From the multiple sound signals generated by multiple sound collection devices, specify the intensity of each non-target sound frequency component in which the non-target sound dominates from a different direction from the target sound among multiple frequencies for each unit section Sound source separation means to perform,
Noise estimation means for generating a noise spectrum for each unit section,
The noise estimation means includes
The intensity of the component of one non-target sound frequency in the first unit section is below a threshold value exceeding the intensity at the one non-target sound frequency in the noise spectrum of the second unit section before the start of the first unit section. , The intensity at the one non-target sound frequency in the noise spectrum of the first unit section, the intensity of the component of the one non-target sound frequency in the first unit section, and the noise spectrum of the second unit section. Set according to the intensity at the one non-target sound frequency,
When the intensity of the component of the one non-target sound frequency in the first unit section exceeds the threshold, the intensity at the one non-target sound frequency in the noise spectrum of the first unit section is determined as the first unit section. The sound processing device is set to a numerical value exceeding the intensity at the one non-target sound frequency in the noise spectrum of the second unit section without reflecting the intensity of the component of the one non-target sound frequency in.
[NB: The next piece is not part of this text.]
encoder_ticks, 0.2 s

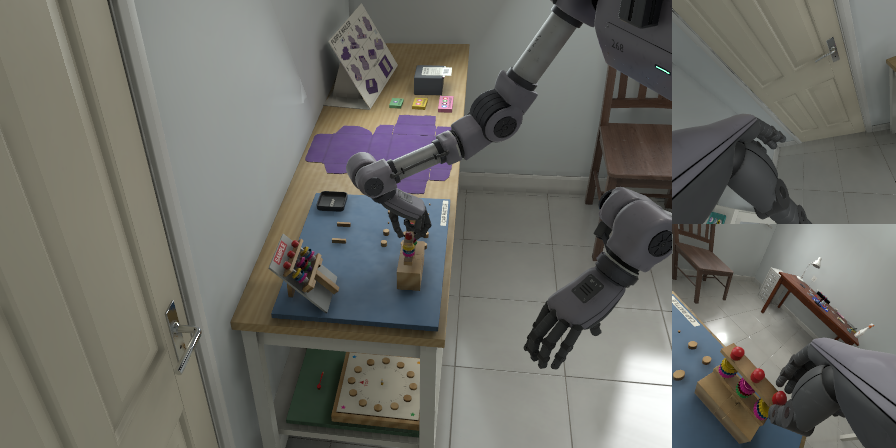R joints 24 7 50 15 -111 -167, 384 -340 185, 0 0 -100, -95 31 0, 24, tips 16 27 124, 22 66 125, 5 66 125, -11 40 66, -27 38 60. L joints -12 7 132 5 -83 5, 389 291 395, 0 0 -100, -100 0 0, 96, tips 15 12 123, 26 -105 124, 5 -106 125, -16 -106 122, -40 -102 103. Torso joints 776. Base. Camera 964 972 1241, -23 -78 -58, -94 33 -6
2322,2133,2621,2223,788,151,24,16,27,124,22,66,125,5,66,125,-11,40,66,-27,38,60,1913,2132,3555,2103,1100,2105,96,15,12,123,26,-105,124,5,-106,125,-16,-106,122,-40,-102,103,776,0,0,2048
When the intensity of one non-target sound frequency component in the first unit section exceeds the threshold value, the noise estimation means determines the intensity at the one non-target sound frequency in the noise spectrum of the second unit section as 1 Is set as the intensity at the one non-target sound frequency in the noise spectrum of the first unit section.
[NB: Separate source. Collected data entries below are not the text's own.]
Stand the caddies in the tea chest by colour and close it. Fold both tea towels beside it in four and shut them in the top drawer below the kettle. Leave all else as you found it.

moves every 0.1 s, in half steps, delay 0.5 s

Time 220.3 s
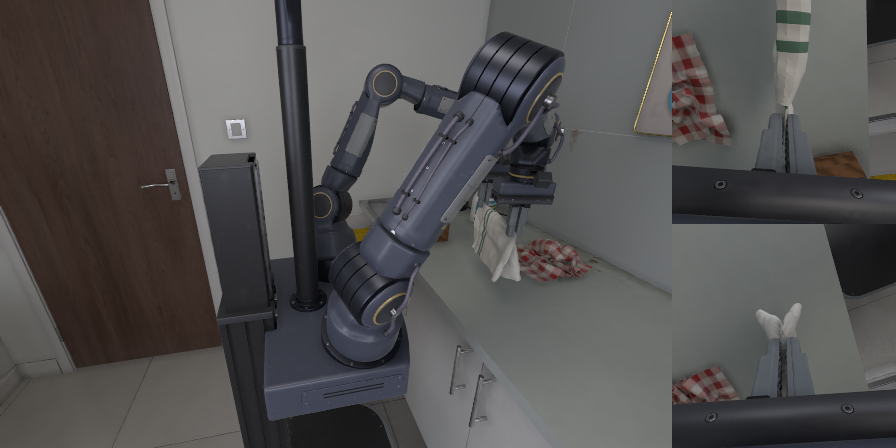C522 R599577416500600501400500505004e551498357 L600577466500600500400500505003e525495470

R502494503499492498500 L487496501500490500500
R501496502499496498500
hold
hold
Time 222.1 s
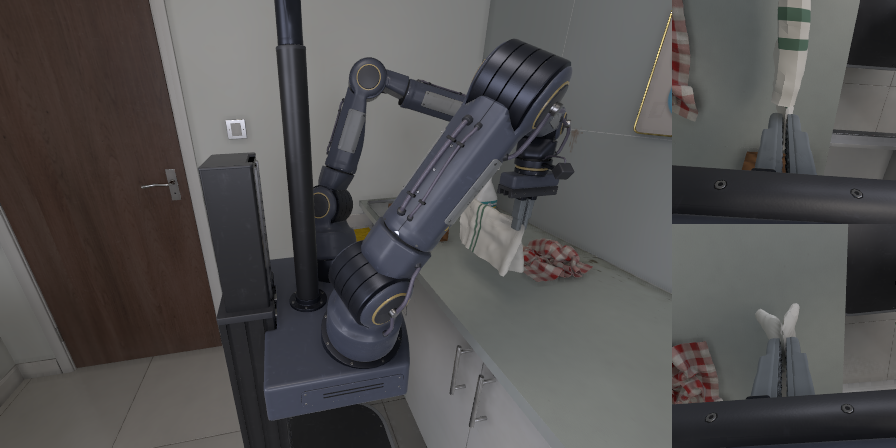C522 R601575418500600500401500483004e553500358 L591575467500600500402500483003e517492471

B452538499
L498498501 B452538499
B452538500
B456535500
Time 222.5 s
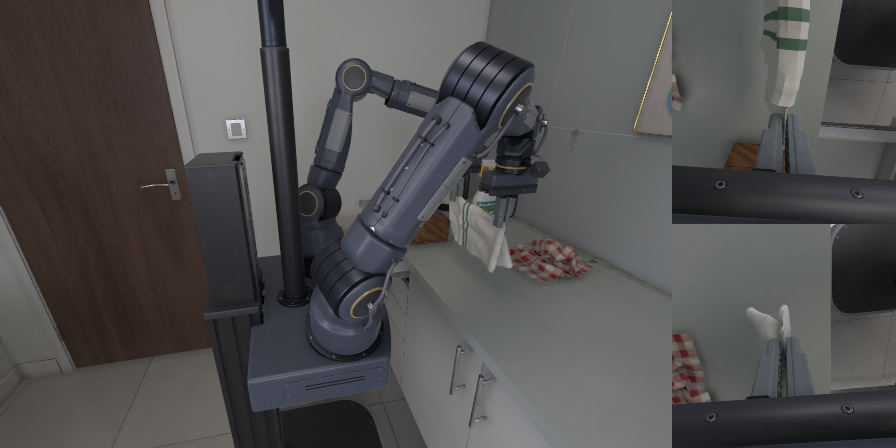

The sound processing apparatus according to claim 1 .

The sound source separation means generates a target sound spectrum composed of components of each target sound frequency in which the target sound is dominant among the plurality of frequencies,
The sound processing apparatus according to claim 1 or claim 2 comprising a noise suppression means for subtracting the noise spectrum from the target sound spectrum.
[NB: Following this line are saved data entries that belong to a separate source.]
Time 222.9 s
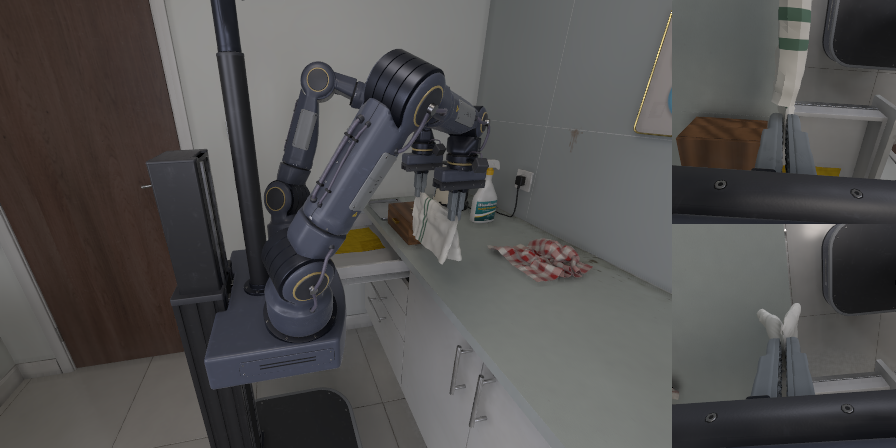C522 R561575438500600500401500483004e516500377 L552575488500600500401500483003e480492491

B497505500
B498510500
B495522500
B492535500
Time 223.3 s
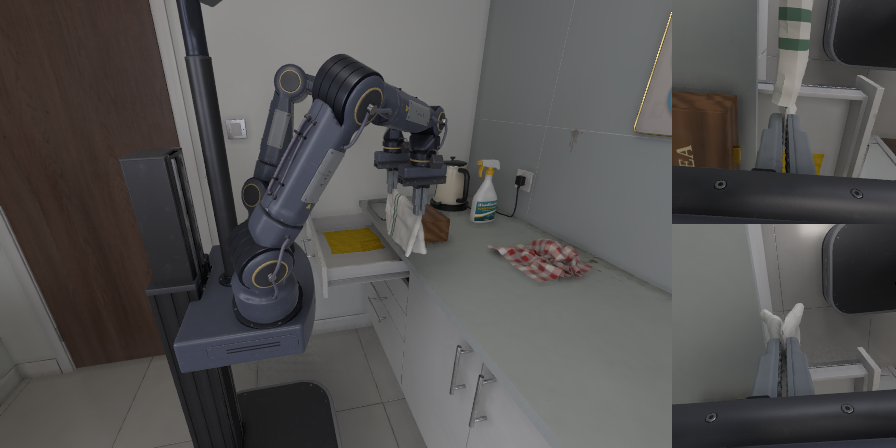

From the multiple sound signals generated by multiple sound collection devices, specify the intensity of each non-target sound frequency component in which the non-target sound dominates from a different direction from the target sound among multiple frequencies for each unit section Sound source separation processing,
A process of generating a noise spectrum for each unit section,
The intensity of the component of one non-target sound frequency in the first unit section is below a threshold value exceeding the intensity at the one non-target sound frequency in the noise spectrum of the second unit section before the start of the first unit section. , The intensity at the one non-target sound frequency in the noise spectrum of the first unit section, the intensity of the component of the one non-target sound frequency in the first unit section, and the noise spectrum of the second unit section. Set according to the intensity at the one non-target sound frequency,
When the intensity of the component of the one non-target sound frequency in the first unit section exceeds the threshold, the intensity at the one non-target sound frequency in the noise spectrum of the first unit section is determined as the first unit section. Noise estimation processing for setting a numerical value exceeding the intensity at the one non-target sound frequency in the noise spectrum of the second unit interval without reflecting the intensity of the component at the one non-target sound frequency in the computer. The program to be executed.